- Winganon Location within Oklahoma Winganon Location within the United States
- Coordinates: 36°33′14.4″N 95°33′39.9″W﻿ / ﻿36.554000°N 95.561083°W
- Country: United States
- State: Oklahoma
- County: Rogers
- Elevation: 669 ft (204 m)
- Time zone: UTC-6 (Central (CST))
- • Summer (DST): UTC-5 (CDT)
- Area code(s): 918 & 539

= Winganon, Oklahoma =

Unincorporated community in Oklahoma, US

Winganon is an unincorporated community in northern Rogers County, Oklahoma, United States. It is located 1 mi east of Oologah Lake and approximately 7 mi west of Chelsea.
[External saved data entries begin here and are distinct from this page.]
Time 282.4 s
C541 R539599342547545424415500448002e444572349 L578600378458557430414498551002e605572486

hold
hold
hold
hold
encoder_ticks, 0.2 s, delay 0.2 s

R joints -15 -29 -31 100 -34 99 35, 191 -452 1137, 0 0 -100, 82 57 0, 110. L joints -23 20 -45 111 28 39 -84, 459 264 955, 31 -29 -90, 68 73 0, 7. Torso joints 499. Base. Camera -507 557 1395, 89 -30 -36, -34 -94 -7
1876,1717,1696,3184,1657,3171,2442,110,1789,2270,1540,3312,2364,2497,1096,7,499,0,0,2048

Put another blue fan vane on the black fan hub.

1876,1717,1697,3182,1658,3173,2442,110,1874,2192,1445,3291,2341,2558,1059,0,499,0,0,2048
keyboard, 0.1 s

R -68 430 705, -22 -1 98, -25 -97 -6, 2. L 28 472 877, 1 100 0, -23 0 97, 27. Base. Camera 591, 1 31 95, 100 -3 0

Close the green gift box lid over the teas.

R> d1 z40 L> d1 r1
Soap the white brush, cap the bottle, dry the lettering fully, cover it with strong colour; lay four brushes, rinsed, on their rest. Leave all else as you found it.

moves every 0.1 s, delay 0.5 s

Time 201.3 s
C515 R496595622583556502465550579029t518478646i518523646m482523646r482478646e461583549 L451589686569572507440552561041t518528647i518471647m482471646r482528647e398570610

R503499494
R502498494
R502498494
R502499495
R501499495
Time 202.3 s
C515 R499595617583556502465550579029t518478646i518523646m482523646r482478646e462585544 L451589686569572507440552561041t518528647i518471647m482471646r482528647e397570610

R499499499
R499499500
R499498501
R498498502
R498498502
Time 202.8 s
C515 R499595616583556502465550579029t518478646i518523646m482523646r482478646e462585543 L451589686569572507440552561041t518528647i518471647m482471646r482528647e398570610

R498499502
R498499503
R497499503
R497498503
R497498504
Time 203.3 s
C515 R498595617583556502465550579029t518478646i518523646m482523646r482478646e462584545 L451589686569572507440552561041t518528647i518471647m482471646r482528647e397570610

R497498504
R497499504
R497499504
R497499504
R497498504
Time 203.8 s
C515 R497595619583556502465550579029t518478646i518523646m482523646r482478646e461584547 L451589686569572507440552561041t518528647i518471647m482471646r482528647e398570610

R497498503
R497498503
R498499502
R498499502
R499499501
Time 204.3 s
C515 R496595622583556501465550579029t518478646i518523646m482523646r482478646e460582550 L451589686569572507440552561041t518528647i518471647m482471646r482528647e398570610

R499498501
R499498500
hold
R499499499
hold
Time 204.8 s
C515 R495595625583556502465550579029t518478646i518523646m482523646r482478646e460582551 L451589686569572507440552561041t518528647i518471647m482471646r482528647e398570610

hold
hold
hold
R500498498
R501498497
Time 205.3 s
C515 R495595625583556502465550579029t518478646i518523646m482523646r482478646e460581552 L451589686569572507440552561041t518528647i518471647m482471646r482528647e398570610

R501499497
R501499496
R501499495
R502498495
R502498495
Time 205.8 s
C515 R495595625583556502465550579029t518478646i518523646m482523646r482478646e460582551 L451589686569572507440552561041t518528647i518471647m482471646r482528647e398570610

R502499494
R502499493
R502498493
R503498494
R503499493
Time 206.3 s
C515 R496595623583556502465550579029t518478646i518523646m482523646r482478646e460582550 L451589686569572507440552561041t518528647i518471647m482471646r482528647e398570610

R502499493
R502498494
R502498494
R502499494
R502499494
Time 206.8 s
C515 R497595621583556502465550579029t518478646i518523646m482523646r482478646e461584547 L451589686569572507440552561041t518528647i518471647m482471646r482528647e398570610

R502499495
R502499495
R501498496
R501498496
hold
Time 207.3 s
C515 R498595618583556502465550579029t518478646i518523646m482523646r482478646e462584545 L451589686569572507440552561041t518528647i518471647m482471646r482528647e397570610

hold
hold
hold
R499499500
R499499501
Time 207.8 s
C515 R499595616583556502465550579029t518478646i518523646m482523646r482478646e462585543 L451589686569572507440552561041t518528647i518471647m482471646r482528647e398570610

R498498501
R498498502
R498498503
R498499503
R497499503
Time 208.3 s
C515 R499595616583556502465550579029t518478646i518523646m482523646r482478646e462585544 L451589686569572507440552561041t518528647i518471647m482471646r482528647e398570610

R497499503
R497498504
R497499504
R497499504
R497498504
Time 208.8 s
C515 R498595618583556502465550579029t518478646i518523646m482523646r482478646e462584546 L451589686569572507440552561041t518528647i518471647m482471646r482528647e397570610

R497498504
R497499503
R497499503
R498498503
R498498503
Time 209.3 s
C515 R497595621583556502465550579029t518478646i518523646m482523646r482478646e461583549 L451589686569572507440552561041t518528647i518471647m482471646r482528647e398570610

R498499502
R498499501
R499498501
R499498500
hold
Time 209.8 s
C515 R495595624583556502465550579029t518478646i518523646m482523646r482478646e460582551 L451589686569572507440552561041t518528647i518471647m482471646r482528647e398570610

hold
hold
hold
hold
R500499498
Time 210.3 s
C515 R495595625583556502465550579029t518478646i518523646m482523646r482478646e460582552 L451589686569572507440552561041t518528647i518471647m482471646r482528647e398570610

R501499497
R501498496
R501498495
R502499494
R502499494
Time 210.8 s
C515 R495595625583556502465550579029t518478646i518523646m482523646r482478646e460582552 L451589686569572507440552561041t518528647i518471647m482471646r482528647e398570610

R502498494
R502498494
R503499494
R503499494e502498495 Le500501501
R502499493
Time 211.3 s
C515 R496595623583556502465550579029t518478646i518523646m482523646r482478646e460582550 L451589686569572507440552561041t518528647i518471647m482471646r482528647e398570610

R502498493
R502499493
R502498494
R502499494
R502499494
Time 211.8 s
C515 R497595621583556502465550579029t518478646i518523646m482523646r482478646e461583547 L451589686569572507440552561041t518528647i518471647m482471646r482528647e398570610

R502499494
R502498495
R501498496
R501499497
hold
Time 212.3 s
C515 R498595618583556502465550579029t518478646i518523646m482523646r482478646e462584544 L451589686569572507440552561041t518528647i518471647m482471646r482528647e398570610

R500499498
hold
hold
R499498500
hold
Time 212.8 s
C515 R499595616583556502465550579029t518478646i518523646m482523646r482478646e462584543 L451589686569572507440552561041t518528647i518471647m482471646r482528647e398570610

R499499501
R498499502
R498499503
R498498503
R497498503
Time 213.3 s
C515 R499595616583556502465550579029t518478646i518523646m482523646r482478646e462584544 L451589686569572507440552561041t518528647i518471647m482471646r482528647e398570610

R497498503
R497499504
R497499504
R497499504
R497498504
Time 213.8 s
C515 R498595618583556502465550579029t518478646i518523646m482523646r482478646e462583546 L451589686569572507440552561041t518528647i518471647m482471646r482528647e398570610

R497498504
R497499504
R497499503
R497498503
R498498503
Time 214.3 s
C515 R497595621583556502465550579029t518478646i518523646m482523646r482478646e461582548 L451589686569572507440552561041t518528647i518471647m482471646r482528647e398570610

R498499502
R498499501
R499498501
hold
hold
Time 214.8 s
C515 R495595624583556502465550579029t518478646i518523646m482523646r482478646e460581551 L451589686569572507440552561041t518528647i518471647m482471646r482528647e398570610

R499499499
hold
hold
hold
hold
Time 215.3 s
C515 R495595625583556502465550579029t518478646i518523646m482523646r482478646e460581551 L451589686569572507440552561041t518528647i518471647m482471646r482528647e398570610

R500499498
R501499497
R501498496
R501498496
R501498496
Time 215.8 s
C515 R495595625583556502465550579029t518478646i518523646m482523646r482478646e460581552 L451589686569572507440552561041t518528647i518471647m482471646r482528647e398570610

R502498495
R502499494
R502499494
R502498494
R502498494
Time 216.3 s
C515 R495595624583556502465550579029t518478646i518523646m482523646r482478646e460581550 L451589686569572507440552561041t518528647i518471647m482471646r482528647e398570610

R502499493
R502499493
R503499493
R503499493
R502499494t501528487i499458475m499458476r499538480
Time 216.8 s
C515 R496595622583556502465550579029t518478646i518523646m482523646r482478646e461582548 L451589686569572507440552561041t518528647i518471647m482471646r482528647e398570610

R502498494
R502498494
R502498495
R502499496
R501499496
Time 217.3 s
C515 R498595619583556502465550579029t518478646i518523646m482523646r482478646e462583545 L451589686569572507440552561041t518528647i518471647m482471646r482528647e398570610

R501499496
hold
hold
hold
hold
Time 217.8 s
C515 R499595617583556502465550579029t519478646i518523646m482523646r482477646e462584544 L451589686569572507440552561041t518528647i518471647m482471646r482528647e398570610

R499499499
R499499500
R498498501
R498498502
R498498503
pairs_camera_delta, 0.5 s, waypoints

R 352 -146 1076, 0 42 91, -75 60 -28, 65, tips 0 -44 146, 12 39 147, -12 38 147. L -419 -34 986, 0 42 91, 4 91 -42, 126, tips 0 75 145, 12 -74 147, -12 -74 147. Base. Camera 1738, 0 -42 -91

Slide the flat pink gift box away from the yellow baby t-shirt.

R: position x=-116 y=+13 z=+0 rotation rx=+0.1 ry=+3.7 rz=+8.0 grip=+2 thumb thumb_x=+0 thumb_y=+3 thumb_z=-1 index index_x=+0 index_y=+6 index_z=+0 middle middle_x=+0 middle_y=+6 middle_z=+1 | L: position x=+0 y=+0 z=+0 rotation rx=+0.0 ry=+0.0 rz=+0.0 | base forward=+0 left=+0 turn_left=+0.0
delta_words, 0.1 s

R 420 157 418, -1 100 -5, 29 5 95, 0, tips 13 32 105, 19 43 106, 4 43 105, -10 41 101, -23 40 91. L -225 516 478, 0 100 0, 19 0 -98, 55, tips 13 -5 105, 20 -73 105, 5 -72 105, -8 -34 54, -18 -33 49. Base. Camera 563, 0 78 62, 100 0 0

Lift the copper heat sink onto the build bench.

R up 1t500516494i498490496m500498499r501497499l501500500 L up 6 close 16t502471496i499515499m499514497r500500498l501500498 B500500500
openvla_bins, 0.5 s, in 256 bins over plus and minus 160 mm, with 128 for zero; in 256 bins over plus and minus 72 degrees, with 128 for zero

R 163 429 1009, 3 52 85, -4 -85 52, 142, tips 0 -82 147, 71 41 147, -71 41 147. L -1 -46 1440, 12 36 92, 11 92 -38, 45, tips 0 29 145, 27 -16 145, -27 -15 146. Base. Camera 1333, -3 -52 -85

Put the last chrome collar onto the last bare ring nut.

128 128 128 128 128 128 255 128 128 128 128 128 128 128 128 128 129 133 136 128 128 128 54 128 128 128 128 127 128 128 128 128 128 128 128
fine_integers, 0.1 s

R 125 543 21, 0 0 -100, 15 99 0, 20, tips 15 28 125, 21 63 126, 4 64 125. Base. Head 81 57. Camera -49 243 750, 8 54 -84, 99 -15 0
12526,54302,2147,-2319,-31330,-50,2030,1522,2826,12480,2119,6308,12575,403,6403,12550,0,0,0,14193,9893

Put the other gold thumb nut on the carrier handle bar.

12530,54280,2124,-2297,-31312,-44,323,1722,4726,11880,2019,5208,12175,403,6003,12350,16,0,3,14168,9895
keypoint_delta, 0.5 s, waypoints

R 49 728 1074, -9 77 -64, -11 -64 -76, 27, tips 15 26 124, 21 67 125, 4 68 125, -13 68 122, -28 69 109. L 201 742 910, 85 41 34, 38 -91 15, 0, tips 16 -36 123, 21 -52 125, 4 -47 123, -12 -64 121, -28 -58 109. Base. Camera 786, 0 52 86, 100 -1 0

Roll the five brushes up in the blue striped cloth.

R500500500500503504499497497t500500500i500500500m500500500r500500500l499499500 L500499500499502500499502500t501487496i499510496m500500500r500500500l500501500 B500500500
==Winganon Space Capsule==
Winganon may be best known for its space capsule roadside curiosity, located on Winganon Road between Highway 169 and Oologah Lake. The "capsule" is actually the main vessel of a concrete mixing transport truck, left next to the road "from a long ago accident". Detail is lacking, but accounts indicate that after the vehicle rolled over on the side of the road, the company that owned it came and got the truck but left the mixer behind due to the weight of the concrete it contained. When this happened is unclear; accounts range from the early 1970s to as far back as 1959. In 2008, a local couple and their friends came up with the idea of using canning lids, a garden hose, and other household items to make the cement mixer look like a space capsule.